Остальные сидят, выпучив глаза, каждый очередной удар отзывается в них ощутимой болью. Уже в ту пору я мыслил так, как, собственно, ребенок мыслить не должен. Моего приятеля секли, а мне это доставляло удовольствие. Да обрушились бы на него эти удары, если бы он не учинил хулиганств, на которые я его подбил? У меня такое чувство, будто я сам колочу этого здоровяка, перед которым дрожал и кого вынужден был подкупить взяткой. Однако этак лучше: сейчас его молотит учитель Зимак, а он Франтика обожает, у меня же с Зимаком — неизбывные счеты. Посмотрите-ка на него! Он морщится, будто от боли, и старается эту боль пересилить. Правда, иногда, колотя учеников, он усмехается. Собственно, потехи ради стукнет ученика разок-другой по подставленной ладошке, которую виновный пытается еще и вырвать. Нет, держи, дружок, да это ужалит только, зато, по крайней мере, будешь знать, как себя вести! А вот с Франтиком — другое дело. Это — не мелкие шалости, за них довольно бы надрать и уши, нет, своими проделками он наносит ущерб имуществу и здоровью граждан.
Учитель Зимак не в состоянии этого уразуметь. Изредка по воскресеньям он поет с Франтиком в хоре храма Святого Духа, которым руководит директор школы. Собственно, они с этим парнишкой коллеги-певчие. В костеле Франтик — агнец, а поет — ну прямо как херувим. Да и в школе учитель тоже не может на него пожаловаться, он такой же непоседа, как и все другие, ничуть не больше. Отчего же тогда на улице он ведет себя, словно в него бес вселился? Учитель Зимак никак не может взять этого в толк. Он хмурится, каждый удар — словно нож в сердце, но лупит сосредоточенно и твердо, изгоняя беса. Это — образцовый педагог, любишь не любишь, а провинность должна быть наказана, долг превыше всего, а ежели я тебя еще и люблю, то, желая тебе добра, высеку похлестче, чем кого другого.
Все это я ощущал тогда лучше, чем мог выразить словами. Я изловил их обоих одной ловушкой. Покончив с наказанием, учитель Зимак положил линейку на стол, вынул носовой платок и вытер потные руки и лоб.

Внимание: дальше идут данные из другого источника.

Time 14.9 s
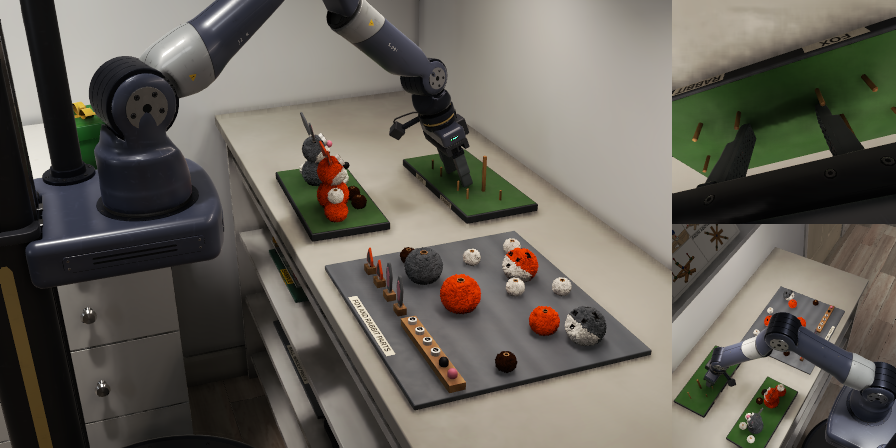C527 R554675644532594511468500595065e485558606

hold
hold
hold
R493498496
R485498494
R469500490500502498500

Они стояли друг против друга, багровые от натуги и напряжения, с которым переносили свои муки.
— А теперь, — глухо, но с угрозой произнес учитель Зимак, — ты скажешь, кто тебя подучил.
Франтик все не поднимал головы, явно опасаясь учителева взгляда.

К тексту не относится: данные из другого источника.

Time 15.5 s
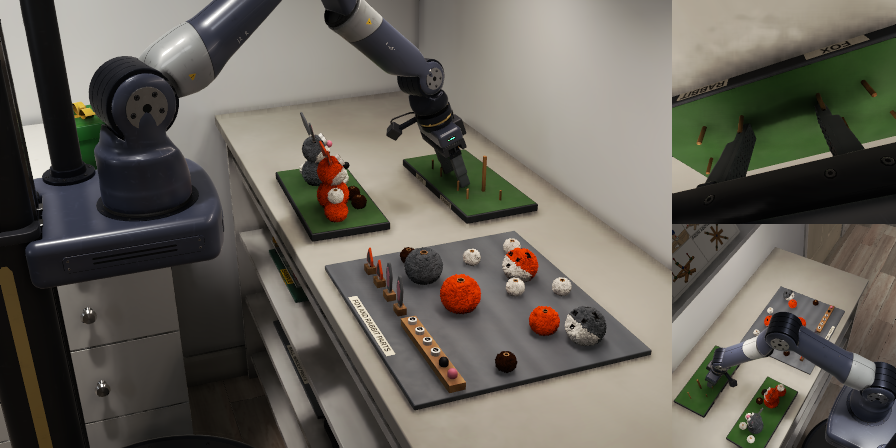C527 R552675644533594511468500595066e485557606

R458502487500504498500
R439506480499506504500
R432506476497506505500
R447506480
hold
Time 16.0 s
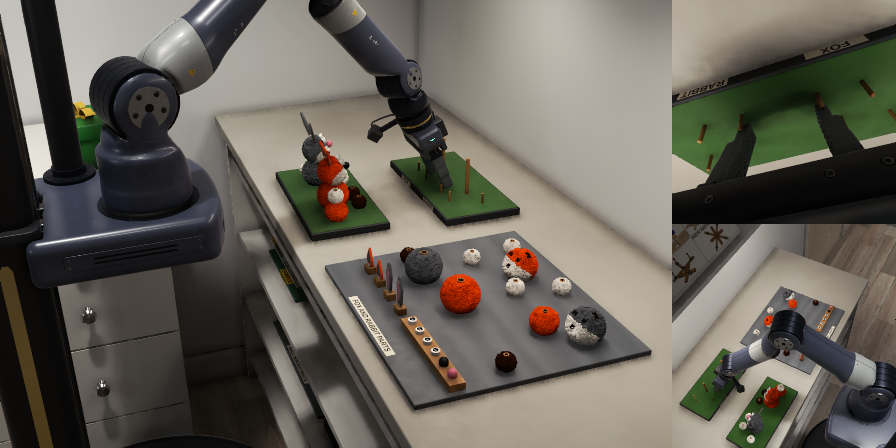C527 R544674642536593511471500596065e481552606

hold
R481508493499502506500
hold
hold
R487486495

— Никто не подучал, — загудел он.
Учитель подошел к нему вплотную, голос его окреп.
— А ну-ка подыми голову, погляди мне в глаза и признавайся, кто тебя подучил?
Франтик хотя и поднял голову, но тут же опустил ее еще ниже.
— Я уже вам сказал, никто меня не подучал.
Самообладание оставило учителя.
Подскочив к Франтику, он всей пятерней вцепился в гущу его лохматых волос и принялся таскать за них, восклицая:
— Ты признаешься или нет? Да твоей тупой башке такого вовек не придумать!
Франтик не сопротивлялся, учитель мог колотить им об стену, он и пальцем бы не пошевельнул. Молчал — и все тут. Учитель оттолкнул его от себя.
— Садись, дурень!
Ступеньки кафедры скрипят и пищат под шагами учителя, кажется, будто от волнения он прибавил в весе. Ему стыдно за свою несдержанность, но он вынужден выбросить и последнюю карту, которую подсовывает ему раздражение. Обратившись лицом к классу, выпятив грудь, он угрожающе произносит:
— Если найду, кто сбивает Франтика с толку, разрисую так, что живого места не останется!
Может быть, заслышав эту угрозу, душа моя оробела, но не слишком. Я был убежден, что меня он не рискнет высечь, как Франтика, отец которого все-таки всего-навсего каменотес, а мать — прачка. Ну, нет, угрозы учителя Зимака ко мне не относились, руки у него коротки меня бить, ведь мой папенька — пражский мещанин и богатый торговец. Впрочем, учитель Зимак так никогда и не дознался правды, Франтик молчал, а на меня судьба поставила новую западню, но еще слишком далеко было то время, когда она неизбежно должна была захлопнуться.